ANT datasets

ANT provides a number of datasets in different formats.

getting datasets

See our separate datasets requests page for steps to take to get access to our data, or contact IMPACT.

See also our list of all datasets, and pointers to their formats.

dataset categories

We have several categories of dataset types:

Address-Space-Allocation Data

Address Space Allocation Data contains Internet addresses that have some properties that characterize Internet topology (for example, addresses that respond with different codes, or that appear to be dynamic, etc.). The IP addresses in this dataset are not typically anonymized because they are determined from measurement traffic and not actual sender-receiver communications and so are not associated with specific individuals. This data can be used to better understand the Internet topology and address usage.

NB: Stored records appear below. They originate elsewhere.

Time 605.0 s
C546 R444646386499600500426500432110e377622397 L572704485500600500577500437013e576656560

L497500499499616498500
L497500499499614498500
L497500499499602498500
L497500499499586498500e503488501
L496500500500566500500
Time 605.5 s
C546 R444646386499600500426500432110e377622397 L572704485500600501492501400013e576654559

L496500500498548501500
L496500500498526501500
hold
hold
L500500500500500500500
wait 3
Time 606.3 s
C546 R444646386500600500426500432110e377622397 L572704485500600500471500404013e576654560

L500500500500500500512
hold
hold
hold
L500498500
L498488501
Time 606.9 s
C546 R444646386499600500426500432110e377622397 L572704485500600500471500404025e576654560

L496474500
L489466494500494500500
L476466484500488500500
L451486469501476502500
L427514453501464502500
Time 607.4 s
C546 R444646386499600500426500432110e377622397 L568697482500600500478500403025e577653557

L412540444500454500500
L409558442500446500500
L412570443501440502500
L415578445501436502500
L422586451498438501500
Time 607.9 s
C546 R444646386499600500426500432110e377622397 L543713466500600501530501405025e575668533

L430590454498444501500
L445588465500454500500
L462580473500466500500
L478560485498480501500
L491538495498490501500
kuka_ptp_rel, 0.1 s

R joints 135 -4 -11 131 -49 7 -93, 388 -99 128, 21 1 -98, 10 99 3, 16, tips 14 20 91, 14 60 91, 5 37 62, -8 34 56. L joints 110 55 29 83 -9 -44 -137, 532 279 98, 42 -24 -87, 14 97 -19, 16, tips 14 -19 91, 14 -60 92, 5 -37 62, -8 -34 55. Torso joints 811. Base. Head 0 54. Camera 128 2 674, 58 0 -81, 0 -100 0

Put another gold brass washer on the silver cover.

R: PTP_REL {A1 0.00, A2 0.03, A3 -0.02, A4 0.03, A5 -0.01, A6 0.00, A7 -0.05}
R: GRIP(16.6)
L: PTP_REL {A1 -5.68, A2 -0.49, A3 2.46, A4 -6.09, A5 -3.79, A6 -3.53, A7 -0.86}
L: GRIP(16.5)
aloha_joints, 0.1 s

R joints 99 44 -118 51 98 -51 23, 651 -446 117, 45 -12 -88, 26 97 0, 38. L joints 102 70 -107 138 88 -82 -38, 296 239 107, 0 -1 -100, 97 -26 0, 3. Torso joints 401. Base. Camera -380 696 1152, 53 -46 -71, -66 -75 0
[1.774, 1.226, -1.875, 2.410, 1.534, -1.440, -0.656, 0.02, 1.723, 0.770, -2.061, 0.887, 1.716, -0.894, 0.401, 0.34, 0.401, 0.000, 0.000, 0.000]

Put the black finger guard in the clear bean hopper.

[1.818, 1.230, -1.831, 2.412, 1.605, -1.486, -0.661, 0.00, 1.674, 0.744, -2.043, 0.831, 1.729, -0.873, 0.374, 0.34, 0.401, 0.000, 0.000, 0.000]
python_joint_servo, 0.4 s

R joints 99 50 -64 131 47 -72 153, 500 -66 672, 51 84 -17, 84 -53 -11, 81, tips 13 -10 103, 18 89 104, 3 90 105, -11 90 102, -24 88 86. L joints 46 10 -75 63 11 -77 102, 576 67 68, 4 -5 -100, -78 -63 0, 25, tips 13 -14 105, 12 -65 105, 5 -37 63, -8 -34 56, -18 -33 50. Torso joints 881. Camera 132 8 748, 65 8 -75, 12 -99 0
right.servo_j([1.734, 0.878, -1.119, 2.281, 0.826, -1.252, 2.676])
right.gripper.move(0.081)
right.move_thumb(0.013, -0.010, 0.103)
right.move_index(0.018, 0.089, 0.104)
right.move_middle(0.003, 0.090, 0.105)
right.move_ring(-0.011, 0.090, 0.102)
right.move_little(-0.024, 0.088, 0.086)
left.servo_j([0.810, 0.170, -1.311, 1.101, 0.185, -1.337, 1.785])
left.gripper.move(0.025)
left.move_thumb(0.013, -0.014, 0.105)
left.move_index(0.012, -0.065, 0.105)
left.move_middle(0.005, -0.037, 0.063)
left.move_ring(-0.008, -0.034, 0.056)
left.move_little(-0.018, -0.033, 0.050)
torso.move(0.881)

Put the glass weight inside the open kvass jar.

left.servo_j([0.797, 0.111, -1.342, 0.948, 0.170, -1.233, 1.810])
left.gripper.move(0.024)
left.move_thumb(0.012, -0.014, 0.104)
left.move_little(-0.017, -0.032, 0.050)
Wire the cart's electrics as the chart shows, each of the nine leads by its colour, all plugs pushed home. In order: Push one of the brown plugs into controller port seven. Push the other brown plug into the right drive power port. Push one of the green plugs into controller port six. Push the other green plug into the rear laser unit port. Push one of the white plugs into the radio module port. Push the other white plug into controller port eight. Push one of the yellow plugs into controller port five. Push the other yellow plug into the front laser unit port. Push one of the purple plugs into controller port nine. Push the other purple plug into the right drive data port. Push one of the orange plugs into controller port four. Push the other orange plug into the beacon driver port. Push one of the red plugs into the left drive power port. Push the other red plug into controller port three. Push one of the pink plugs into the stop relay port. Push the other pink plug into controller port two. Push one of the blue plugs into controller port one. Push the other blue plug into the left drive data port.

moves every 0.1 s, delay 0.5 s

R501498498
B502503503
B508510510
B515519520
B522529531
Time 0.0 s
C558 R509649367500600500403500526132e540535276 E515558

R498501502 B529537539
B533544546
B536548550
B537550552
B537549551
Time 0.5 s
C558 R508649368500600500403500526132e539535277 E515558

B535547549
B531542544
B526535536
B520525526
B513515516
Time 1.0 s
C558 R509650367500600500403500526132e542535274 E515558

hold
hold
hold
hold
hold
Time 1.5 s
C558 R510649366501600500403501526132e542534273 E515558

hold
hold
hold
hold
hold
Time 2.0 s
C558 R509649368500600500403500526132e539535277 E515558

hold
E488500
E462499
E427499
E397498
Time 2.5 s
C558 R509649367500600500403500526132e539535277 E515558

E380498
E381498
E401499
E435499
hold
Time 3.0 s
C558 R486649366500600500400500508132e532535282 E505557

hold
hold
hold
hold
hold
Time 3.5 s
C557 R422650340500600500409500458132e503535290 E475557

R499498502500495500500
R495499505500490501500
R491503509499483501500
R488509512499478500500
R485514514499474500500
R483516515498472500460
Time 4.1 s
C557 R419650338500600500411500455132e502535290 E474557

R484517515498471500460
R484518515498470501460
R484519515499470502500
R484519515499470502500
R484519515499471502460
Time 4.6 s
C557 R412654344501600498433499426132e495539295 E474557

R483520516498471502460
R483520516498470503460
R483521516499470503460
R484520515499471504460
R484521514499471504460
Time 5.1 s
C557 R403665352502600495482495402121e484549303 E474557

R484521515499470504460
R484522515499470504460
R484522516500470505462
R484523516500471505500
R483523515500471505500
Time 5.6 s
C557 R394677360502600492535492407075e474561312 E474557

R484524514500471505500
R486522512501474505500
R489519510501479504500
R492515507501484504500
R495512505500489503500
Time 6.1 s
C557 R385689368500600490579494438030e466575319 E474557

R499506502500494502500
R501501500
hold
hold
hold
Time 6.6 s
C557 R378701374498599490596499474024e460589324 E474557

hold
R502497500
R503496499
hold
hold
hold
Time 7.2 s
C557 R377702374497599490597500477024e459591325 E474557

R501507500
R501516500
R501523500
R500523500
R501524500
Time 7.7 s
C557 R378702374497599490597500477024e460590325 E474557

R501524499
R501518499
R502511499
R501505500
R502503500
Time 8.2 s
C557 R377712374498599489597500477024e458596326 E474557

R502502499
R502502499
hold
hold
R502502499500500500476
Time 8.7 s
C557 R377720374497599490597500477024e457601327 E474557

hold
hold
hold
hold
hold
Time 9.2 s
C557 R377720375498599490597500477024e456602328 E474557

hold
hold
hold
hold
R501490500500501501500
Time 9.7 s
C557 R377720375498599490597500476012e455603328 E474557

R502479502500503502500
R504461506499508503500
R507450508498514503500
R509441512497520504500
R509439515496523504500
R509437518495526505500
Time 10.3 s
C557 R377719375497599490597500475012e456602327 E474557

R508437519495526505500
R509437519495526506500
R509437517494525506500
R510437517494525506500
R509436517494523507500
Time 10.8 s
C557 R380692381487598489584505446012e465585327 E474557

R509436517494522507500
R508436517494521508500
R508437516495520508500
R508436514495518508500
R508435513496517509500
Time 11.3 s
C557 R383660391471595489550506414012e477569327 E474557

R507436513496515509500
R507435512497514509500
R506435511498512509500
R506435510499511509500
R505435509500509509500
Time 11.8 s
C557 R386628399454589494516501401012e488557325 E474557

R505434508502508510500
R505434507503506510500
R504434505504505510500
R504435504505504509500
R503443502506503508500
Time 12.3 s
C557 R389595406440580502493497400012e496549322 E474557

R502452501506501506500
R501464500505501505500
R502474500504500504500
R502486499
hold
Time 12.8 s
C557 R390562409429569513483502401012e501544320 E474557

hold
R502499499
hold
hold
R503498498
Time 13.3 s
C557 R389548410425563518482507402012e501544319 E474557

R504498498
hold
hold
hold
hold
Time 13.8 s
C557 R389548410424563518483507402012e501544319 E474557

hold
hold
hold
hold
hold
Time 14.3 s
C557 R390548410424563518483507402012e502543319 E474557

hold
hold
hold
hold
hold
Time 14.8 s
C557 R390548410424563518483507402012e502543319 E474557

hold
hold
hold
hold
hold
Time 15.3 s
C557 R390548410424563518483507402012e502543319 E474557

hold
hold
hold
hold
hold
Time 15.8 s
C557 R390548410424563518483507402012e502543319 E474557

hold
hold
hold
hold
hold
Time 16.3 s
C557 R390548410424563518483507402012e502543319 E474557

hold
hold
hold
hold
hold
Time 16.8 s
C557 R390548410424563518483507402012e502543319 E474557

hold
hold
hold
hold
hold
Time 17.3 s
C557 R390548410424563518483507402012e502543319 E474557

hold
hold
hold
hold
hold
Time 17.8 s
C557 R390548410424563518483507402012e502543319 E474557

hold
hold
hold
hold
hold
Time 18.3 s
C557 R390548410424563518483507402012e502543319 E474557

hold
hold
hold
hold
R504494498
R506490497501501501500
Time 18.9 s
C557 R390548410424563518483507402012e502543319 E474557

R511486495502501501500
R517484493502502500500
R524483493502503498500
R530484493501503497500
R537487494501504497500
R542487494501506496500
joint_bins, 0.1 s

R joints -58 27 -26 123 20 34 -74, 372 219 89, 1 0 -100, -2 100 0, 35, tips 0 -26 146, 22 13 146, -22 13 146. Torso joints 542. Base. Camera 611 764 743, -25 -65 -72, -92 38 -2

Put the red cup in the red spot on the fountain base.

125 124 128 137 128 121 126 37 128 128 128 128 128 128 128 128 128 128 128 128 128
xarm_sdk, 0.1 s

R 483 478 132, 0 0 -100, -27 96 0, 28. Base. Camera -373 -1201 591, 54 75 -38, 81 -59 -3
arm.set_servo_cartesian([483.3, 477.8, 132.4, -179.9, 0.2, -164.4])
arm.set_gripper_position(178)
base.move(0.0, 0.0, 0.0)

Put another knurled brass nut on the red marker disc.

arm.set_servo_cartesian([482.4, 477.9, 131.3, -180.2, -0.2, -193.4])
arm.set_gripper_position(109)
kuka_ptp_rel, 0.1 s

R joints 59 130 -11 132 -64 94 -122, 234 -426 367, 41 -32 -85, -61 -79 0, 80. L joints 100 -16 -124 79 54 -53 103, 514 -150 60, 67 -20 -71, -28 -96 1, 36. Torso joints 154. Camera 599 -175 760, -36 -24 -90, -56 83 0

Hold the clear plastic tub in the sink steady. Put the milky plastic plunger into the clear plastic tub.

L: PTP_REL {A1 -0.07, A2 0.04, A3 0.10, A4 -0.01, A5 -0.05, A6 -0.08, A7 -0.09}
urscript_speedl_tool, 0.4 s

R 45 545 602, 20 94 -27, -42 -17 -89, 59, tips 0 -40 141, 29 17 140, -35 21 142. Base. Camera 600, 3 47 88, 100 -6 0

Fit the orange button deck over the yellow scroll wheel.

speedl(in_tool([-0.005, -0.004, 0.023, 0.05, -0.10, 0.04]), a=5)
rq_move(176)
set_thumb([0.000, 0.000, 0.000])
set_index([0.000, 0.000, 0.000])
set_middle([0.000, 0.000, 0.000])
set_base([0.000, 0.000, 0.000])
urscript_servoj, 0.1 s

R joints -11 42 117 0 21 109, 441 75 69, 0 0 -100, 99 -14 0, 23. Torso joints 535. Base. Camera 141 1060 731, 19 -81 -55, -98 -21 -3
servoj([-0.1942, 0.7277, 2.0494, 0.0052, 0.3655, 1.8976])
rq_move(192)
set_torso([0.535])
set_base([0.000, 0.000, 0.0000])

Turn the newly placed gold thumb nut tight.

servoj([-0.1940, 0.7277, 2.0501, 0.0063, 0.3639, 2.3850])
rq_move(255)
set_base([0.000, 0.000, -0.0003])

Specific sub-categories of address space allocation data include:

Internet address censuses (format): we ping every allocated IP address one time over about two months and report the results. A census is useful for studying address allocation policies. We have collected 2 censuses every 2-4 months since 2006. (Example: internet_address_survey_it39w-20110322 was the first census after all IPv4 blocks were allocated.)
Internet address surveys (format): we pick 1-2% of the /24 blocks in allocated Internet address space and ping every address in those blocks many times (approximately every 11 minutes) for up to two weeks. An address survey is useful for studying address usage (for example, static vs. dynamic allocation). We have collected 2 surveys every 2-4 months since 2006. (Example: internet_address_survey_reprobing_it43j-20111012 is our first survey from Japan.)
IP Address Hitlists (format): a hitlist provides a representative for each /24 IPv4 address block that is judged mostly likely to reply to pings. Our goal is to provide representatives that are responsive, complete and stable: that is, addresses that respond to pings and traceroutes (with high probability), that cover every allocated IPv4 /24 prefix, and that do not change much over time. Our hitlists are derived from our census data. Hitlists are useful input for Internet topology studies. We have generated hitlists every 2-4 months since 2009. (Example: internet_address_hitlist_it29w-20091102 was our first production hitlist.)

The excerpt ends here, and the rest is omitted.